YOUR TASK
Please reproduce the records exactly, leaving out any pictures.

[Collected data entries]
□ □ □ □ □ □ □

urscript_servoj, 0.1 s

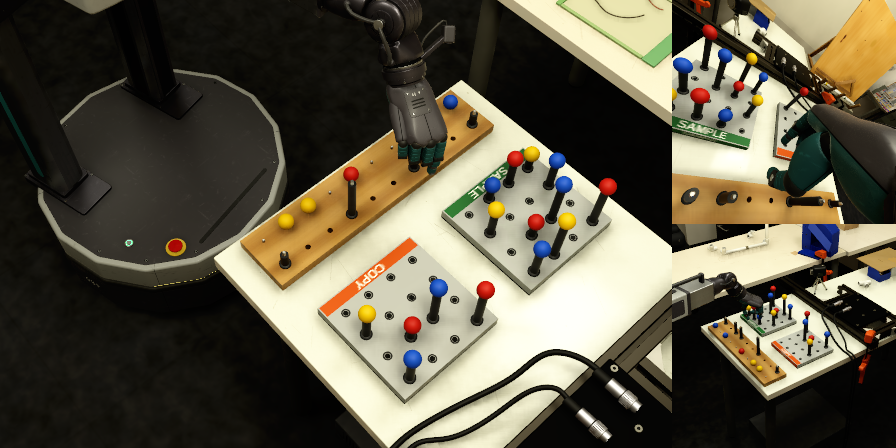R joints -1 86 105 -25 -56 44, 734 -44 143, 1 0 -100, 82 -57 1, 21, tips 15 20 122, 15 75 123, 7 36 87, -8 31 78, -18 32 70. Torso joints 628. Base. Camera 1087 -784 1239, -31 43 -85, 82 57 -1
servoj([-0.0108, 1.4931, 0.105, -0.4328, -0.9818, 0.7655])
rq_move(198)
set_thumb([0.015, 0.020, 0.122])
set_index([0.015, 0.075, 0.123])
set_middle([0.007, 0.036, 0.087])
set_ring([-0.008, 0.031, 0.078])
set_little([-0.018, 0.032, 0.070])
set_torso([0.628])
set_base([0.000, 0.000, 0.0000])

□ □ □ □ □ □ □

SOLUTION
urscript_servoj, 0.1 s

R joints -1 86 105 -25 -56 44, 734 -44 143, 1 0 -100, 82 -57 1, 21, tips 15 20 122, 15 75 123, 7 36 87, -8 31 78, -18 32 70. Torso joints 628. Base. Camera 1087 -784 1239, -31 43 -85, 82 57 -1
servoj([-0.0108, 1.4931, 0.105, -0.4328, -0.9818, 0.7655])
rq_move(198)
set_thumb([0.015, 0.020, 0.122])
set_index([0.015, 0.075, 0.123])
set_middle([0.007, 0.036, 0.087])
set_ring([-0.008, 0.031, 0.078])
set_little([-0.018, 0.032, 0.070])
set_torso([0.628])
set_base([0.000, 0.000, 0.0000])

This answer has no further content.